Links - 16th March 2019

Differences in Intelligence and Creativity between Tattooed and Non-Tattooed Students - "Tattooed students seem to be neither less intelligent nor more creative than other students."

Does Study Really Link Tattoos, Deviant Behavior? - "people who have four or more tats are more likely to report the regular use of marijuana, the occasional use of other illegal drugs and a history of being arrested. To a lesser degree, they were also more likely to binge drink, cheat on college work and be sexually promiscuous... the students who had just one tattoo (the "posers") were no more deviant than their peers."

1,500 private jets expected at Davos, where attendees are discussing ‘safeguarding our planet’ from climate change - "Despite global warming being one of the major issues discussed at Davos every year, some 1,500 private jets are expected this week at the World Economic Forum in Davos, Switzerland, according to an estimate from Air Charter Service, up from 1,300 last year. “We have had bookings from as far as our operations in Hong Kong, India and the U.S.,” Andy Christie, private jets director at ACS, said in a statement. “No other event has the same global appeal.”"

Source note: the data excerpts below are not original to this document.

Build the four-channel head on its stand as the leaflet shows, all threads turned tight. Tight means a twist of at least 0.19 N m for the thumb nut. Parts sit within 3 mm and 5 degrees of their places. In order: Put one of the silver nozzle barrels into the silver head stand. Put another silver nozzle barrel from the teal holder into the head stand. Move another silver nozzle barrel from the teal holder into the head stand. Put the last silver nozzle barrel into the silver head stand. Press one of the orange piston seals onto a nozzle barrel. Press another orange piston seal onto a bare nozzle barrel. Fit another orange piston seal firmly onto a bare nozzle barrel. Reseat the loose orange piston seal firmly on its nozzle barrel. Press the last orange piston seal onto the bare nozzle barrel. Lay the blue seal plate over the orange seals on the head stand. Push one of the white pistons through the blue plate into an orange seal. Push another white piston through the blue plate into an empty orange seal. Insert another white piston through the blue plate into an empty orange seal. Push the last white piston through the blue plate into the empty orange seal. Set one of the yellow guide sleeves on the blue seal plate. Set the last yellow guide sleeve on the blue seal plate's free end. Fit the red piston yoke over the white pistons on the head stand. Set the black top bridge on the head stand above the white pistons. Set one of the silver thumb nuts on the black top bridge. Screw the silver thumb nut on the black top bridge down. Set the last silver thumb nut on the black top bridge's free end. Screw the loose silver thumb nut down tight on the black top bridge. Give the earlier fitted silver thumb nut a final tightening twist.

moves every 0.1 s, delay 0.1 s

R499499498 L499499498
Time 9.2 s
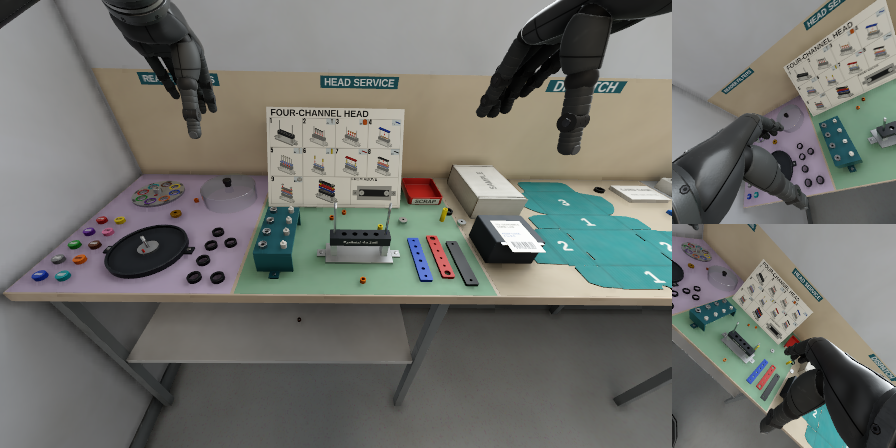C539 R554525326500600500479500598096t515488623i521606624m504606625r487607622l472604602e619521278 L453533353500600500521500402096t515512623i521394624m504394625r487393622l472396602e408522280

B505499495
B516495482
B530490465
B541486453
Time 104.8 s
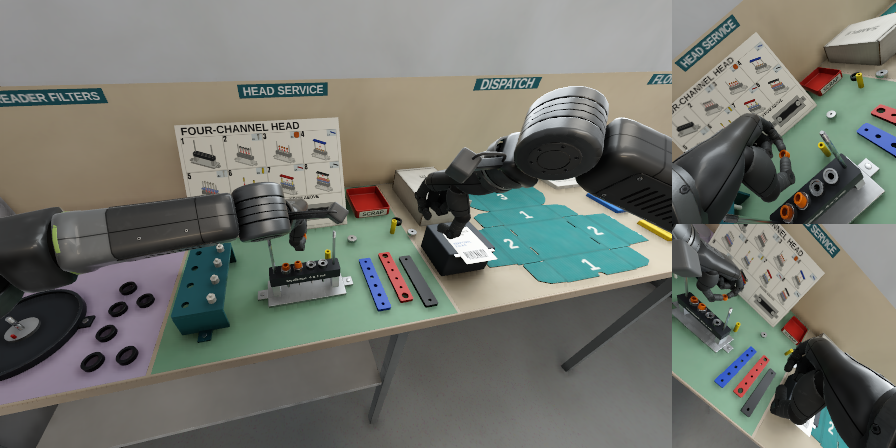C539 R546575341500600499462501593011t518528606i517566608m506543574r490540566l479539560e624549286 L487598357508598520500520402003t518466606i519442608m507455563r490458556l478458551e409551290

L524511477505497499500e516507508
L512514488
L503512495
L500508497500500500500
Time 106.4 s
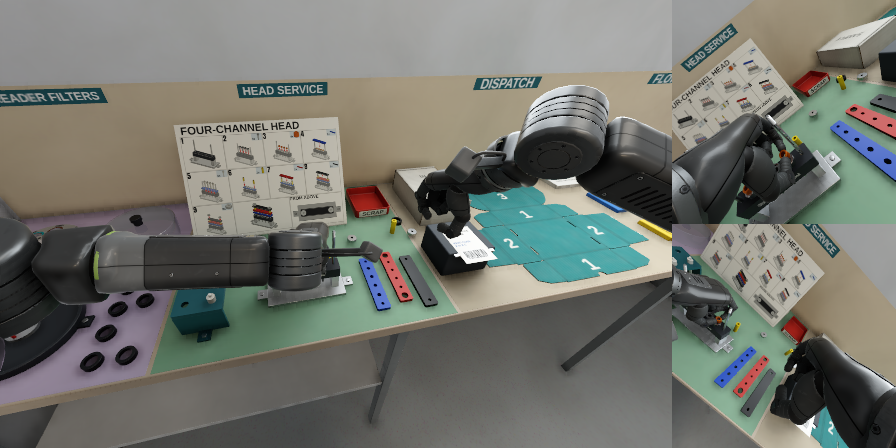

Cleopatra should be played by a black actor – but not just because it might be more historically accurate - "After the internet collectively groaned at yet another Cleopatra remake, a “whitewashing” debate began to emerge. Should Lady Gaga or Angelina Jolie, both white actors, be playing the Egyptian queen in the first place?... the answer to whether or not Cleopatra should be played by a white woman shouldn’t come from an ethnological examination of ancient Egypt.The casting should be informed by the racial and social dynamics of today... Our obsession with telling the same stories over and over again, as well as our infatuation with traditional period dramas, greatly reduces the number of parts available for BAME actors... Just to be clear; yes, I’m advocating a double standard. I’m saying that white people shouldn’t be given non-white parts, but that people of colour should be able to dramatically portray white-skinned figures."
This reveals that bitching about 'whitewashing' isn't really about violating the integrity of a role by having someone of the wrong race in it - but a cynical way to secure employment for certain demographics through explicit racism

Rationally Speaking | Official Podcast of New York City Skeptics - Current Episodes - RS 213 - Dean Simonton on "The causes of scientific and artistic genius" - "great scientists tend to end up at major universities, working under distinguished mentors.In fact, one of the best predictors of whether or not you'll get a Nobel prize in some scientific field is whether you worked under a previous Nobel laureate. Well, the question is, what's causing what in that?...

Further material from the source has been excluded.